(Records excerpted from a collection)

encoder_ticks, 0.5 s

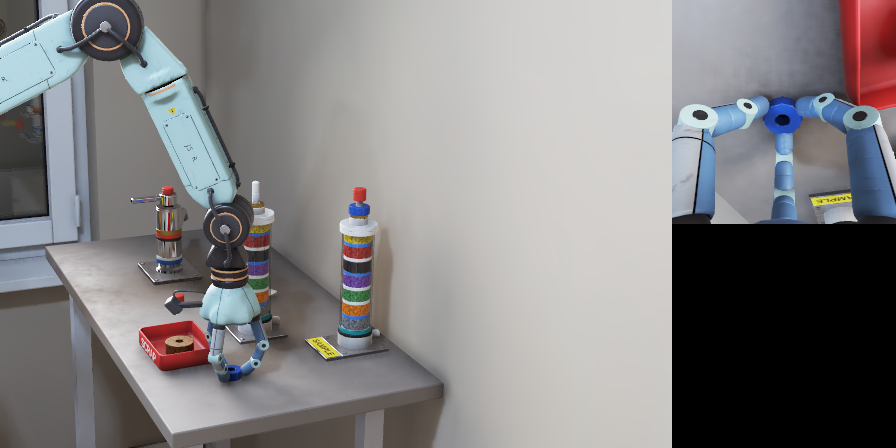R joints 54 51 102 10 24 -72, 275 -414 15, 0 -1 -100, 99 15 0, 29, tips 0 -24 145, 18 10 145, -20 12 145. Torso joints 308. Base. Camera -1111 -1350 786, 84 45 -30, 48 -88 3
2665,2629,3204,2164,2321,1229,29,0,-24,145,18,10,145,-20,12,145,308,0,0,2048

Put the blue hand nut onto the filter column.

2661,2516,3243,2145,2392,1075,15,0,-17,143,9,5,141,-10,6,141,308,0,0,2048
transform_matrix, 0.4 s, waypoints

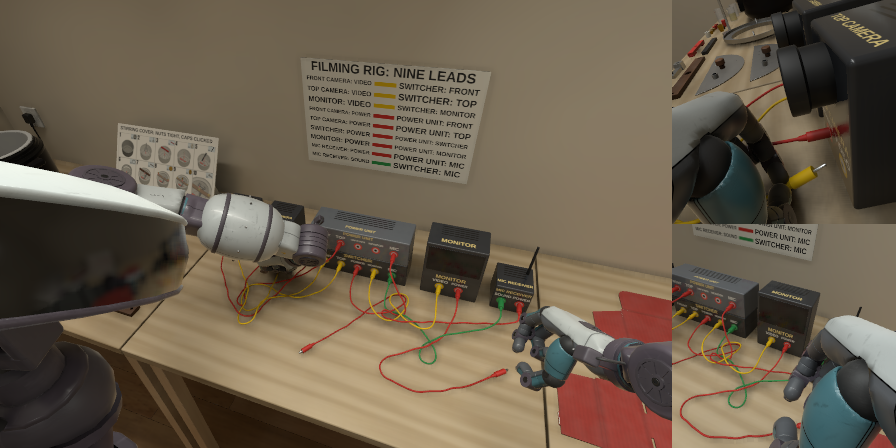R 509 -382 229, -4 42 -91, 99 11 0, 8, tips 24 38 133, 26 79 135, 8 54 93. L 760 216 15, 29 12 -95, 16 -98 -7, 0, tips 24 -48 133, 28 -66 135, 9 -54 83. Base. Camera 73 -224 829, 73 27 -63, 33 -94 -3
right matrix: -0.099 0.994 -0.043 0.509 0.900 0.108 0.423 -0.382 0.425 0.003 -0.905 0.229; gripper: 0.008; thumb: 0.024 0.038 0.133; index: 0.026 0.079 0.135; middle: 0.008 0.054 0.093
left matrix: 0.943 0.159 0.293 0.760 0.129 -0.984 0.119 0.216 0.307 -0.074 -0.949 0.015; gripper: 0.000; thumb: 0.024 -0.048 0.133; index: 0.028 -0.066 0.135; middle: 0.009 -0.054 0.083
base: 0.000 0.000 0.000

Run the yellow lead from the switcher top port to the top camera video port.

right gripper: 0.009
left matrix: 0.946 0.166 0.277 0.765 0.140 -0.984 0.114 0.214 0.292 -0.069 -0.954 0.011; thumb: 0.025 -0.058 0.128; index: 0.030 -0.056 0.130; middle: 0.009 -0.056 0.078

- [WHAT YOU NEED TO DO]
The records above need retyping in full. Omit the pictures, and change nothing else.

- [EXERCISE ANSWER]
encoder_ticks, 0.5 s

R joints 54 51 102 10 24 -72, 275 -414 15, 0 -1 -100, 99 15 0, 29, tips 0 -24 145, 18 10 145, -20 12 145. Torso joints 308. Base. Camera -1111 -1350 786, 84 45 -30, 48 -88 3
2665,2629,3204,2164,2321,1229,29,0,-24,145,18,10,145,-20,12,145,308,0,0,2048

Put the blue hand nut onto the filter column.

2661,2516,3243,2145,2392,1075,15,0,-17,143,9,5,141,-10,6,141,308,0,0,2048
transform_matrix, 0.4 s, waypoints

R 509 -382 229, -4 42 -91, 99 11 0, 8, tips 24 38 133, 26 79 135, 8 54 93. L 760 216 15, 29 12 -95, 16 -98 -7, 0, tips 24 -48 133, 28 -66 135, 9 -54 83. Base. Camera 73 -224 829, 73 27 -63, 33 -94 -3
right matrix: -0.099 0.994 -0.043 0.509 0.900 0.108 0.423 -0.382 0.425 0.003 -0.905 0.229; gripper: 0.008; thumb: 0.024 0.038 0.133; index: 0.026 0.079 0.135; middle: 0.008 0.054 0.093
left matrix: 0.943 0.159 0.293 0.760 0.129 -0.984 0.119 0.216 0.307 -0.074 -0.949 0.015; gripper: 0.000; thumb: 0.024 -0.048 0.133; index: 0.028 -0.066 0.135; middle: 0.009 -0.054 0.083
base: 0.000 0.000 0.000

Run the yellow lead from the switcher top port to the top camera video port.

right gripper: 0.009
left matrix: 0.946 0.166 0.277 0.765 0.140 -0.984 0.114 0.214 0.292 -0.069 -0.954 0.011; thumb: 0.025 -0.058 0.128; index: 0.030 -0.056 0.130; middle: 0.009 -0.056 0.078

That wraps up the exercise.